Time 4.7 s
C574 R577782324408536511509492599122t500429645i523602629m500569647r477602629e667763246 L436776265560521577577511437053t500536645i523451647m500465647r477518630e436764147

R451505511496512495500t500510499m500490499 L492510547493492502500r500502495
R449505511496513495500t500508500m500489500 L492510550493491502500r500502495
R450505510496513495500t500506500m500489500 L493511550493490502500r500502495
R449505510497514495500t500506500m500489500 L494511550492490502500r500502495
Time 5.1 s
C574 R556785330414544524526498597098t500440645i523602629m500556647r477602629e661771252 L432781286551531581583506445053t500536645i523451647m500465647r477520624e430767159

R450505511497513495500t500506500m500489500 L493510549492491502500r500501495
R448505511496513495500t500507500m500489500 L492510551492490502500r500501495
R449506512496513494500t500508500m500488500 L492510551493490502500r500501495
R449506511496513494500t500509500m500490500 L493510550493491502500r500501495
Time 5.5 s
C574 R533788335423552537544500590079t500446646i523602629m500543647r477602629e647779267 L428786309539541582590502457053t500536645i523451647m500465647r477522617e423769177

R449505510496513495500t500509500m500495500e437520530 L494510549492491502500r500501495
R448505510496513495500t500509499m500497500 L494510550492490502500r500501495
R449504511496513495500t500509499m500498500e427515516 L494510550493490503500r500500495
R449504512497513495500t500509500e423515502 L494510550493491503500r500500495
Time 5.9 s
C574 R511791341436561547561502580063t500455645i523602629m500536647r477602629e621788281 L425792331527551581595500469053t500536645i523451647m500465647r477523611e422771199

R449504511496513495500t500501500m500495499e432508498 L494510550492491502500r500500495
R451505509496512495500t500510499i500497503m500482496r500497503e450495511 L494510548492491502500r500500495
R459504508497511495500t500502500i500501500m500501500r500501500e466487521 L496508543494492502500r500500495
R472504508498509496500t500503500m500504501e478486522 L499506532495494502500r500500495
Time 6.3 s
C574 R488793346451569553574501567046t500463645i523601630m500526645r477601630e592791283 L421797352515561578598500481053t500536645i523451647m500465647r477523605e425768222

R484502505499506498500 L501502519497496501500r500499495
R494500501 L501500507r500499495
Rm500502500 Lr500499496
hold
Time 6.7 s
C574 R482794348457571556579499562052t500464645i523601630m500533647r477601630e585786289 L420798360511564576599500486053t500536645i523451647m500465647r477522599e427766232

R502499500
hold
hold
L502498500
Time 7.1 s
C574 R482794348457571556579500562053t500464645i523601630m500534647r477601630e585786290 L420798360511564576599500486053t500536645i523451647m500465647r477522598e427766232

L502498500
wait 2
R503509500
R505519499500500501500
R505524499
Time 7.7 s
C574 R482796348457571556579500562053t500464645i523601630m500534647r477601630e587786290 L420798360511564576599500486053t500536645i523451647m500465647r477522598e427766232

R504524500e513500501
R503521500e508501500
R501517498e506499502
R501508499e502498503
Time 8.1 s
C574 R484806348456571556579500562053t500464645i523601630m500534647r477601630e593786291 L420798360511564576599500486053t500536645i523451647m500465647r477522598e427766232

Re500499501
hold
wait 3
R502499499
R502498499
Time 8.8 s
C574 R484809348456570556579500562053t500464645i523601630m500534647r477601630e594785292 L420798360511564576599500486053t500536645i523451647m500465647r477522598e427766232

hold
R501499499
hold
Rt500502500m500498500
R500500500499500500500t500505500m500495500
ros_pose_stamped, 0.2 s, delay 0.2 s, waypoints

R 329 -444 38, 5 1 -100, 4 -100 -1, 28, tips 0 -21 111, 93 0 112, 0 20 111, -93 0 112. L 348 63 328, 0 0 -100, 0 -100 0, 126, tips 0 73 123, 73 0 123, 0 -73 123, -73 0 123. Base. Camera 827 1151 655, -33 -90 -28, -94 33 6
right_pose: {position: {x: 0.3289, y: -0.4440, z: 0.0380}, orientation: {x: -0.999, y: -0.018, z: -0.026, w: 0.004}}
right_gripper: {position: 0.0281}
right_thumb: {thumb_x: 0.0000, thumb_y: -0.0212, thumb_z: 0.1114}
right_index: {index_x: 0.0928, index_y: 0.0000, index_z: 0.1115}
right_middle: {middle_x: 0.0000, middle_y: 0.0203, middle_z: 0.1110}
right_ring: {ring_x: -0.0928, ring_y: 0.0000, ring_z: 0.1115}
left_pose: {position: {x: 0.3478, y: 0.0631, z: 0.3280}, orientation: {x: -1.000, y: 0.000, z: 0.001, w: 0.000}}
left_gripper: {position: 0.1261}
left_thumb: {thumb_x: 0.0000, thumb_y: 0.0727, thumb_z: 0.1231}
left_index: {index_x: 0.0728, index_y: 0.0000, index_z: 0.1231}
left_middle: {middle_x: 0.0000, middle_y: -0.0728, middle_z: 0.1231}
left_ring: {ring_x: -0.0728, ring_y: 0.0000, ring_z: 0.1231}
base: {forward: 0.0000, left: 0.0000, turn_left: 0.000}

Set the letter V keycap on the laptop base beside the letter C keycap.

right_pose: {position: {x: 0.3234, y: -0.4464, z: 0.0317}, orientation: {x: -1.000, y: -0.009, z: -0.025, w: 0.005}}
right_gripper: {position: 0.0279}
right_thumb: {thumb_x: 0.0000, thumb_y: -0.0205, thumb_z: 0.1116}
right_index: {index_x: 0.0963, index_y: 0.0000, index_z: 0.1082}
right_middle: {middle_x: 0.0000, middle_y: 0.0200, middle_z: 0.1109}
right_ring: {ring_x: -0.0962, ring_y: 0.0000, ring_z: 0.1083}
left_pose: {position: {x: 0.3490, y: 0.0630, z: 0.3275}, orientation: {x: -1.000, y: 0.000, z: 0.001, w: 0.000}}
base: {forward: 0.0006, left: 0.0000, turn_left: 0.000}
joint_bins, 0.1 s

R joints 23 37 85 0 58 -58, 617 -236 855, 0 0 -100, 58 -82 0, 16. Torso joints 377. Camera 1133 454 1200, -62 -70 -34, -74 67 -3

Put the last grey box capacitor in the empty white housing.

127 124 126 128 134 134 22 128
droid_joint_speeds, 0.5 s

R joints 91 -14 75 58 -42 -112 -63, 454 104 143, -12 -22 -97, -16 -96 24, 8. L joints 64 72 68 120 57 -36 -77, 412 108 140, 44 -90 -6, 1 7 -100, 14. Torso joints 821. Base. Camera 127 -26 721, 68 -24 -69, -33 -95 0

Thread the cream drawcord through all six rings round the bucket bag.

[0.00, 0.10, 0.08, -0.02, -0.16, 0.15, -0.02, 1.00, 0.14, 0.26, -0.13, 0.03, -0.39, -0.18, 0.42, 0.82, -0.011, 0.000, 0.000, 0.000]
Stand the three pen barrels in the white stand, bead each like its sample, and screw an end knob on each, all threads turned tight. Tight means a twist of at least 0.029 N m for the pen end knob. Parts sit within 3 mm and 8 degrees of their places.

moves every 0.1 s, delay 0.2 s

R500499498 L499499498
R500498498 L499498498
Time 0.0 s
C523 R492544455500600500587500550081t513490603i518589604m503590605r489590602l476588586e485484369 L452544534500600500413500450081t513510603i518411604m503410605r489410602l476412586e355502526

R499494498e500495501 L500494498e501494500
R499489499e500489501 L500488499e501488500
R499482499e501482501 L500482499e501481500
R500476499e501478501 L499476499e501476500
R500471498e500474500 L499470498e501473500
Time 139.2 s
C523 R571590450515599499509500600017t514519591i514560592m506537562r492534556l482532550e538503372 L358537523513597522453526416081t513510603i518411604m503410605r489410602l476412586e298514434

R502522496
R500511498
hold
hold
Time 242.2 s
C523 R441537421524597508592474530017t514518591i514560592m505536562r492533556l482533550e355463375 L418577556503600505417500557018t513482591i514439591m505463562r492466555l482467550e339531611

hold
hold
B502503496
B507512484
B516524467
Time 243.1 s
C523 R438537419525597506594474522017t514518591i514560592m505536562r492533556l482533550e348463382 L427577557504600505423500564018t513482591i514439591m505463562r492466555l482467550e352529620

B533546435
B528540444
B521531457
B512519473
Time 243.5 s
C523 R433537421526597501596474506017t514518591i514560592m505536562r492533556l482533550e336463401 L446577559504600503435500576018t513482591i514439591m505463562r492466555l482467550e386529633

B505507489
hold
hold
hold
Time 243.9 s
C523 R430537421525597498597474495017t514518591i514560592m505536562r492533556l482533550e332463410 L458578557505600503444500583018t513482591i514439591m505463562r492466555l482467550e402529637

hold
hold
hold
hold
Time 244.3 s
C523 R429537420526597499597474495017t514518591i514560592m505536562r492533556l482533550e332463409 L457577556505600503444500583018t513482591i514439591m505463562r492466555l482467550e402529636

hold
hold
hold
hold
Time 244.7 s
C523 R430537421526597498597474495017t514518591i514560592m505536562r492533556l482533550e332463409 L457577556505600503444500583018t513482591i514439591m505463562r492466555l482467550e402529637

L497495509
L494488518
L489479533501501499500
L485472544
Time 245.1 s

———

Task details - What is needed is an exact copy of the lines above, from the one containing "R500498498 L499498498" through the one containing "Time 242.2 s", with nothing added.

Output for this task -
R500498498 L499498498
Time 0.0 s
C523 R492544455500600500587500550081t513490603i518589604m503590605r489590602l476588586e485484369 L452544534500600500413500450081t513510603i518411604m503410605r489410602l476412586e355502526

R499494498e500495501 L500494498e501494500
R499489499e500489501 L500488499e501488500
R499482499e501482501 L500482499e501481500
R500476499e501478501 L499476499e501476500
R500471498e500474500 L499470498e501473500
Time 139.2 s
C523 R571590450515599499509500600017t514519591i514560592m506537562r492534556l482532550e538503372 L358537523513597522453526416081t513510603i518411604m503410605r489410602l476412586e298514434

R502522496
R500511498
hold
hold
Time 242.2 s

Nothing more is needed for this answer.